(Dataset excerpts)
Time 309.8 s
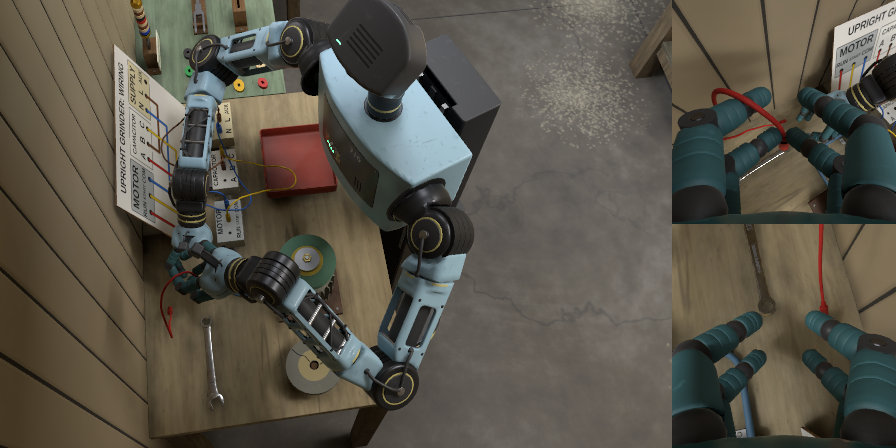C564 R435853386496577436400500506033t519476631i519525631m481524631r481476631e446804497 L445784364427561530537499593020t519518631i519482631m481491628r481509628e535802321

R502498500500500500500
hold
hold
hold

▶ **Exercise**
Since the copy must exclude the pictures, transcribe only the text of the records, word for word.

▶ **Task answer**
Time 309.8 s
C564 R435853386496577436400500506033t519476631i519525631m481524631r481476631e446804497 L445784364427561530537499593020t519518631i519482631m481491628r481509628e535802321

R502498500500500500500
hold
hold
hold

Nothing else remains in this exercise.